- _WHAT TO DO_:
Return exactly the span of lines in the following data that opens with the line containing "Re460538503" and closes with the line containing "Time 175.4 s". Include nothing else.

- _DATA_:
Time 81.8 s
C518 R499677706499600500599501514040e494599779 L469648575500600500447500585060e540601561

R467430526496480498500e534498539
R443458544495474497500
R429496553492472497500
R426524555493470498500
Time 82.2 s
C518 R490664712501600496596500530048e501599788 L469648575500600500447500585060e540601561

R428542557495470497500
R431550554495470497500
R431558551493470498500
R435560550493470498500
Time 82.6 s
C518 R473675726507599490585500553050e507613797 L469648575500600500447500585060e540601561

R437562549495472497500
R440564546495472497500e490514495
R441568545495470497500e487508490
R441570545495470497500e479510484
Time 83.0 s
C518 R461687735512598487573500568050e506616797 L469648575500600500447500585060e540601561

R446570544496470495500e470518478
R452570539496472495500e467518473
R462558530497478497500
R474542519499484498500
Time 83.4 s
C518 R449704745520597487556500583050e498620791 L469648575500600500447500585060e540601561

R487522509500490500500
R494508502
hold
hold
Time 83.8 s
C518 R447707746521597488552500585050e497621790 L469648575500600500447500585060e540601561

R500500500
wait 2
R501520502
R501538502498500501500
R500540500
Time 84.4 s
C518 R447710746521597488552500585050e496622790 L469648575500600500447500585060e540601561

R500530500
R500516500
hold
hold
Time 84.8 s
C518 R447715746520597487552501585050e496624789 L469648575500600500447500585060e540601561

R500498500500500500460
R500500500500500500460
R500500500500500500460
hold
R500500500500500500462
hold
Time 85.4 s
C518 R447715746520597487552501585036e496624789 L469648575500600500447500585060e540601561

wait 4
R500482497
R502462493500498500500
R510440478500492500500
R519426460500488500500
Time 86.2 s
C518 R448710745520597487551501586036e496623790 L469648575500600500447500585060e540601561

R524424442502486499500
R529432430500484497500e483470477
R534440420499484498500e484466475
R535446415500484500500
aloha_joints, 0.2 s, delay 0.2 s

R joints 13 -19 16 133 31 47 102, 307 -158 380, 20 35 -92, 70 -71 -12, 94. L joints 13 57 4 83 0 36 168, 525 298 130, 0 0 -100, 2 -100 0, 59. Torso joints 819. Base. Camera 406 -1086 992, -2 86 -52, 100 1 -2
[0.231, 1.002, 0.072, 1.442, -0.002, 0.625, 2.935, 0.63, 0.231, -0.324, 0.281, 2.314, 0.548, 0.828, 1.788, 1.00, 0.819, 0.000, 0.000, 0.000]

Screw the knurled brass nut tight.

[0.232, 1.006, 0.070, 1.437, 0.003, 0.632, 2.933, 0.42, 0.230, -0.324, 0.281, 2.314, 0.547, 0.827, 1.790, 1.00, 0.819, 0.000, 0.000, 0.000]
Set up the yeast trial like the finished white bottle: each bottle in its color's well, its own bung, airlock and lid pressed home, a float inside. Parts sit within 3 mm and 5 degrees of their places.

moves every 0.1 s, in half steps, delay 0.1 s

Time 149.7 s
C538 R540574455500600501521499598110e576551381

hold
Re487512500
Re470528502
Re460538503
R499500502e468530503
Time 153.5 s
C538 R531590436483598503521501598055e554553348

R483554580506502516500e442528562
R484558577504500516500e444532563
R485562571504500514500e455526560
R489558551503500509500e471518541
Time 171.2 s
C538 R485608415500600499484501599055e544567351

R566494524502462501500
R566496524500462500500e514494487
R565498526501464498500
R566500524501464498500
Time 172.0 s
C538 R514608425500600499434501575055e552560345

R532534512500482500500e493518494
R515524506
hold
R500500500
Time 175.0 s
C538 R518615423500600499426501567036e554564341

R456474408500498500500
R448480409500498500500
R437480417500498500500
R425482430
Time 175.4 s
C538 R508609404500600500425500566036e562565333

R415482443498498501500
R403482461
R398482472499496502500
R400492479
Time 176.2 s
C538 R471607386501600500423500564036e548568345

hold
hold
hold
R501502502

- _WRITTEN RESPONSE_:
Re460538503
R499500502e468530503
Time 153.5 s
C538 R531590436483598503521501598055e554553348

R483554580506502516500e442528562
R484558577504500516500e444532563
R485562571504500514500e455526560
R489558551503500509500e471518541
Time 171.2 s
C538 R485608415500600499484501599055e544567351

R566494524502462501500
R566496524500462500500e514494487
R565498526501464498500
R566500524501464498500
Time 172.0 s
C538 R514608425500600499434501575055e552560345

R532534512500482500500e493518494
R515524506
hold
R500500500
Time 175.0 s
C538 R518615423500600499426501567036e554564341

R456474408500498500500
R448480409500498500500
R437480417500498500500
R425482430
Time 175.4 s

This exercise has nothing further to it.